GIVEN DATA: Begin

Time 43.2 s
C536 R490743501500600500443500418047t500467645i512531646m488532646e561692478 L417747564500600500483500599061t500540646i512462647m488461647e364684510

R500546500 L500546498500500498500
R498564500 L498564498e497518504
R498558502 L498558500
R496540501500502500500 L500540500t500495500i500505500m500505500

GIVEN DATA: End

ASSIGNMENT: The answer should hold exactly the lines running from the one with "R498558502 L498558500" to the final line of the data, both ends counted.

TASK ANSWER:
R498558502 L498558500
R496540501500502500500 L500540500t500495500i500505500m500505500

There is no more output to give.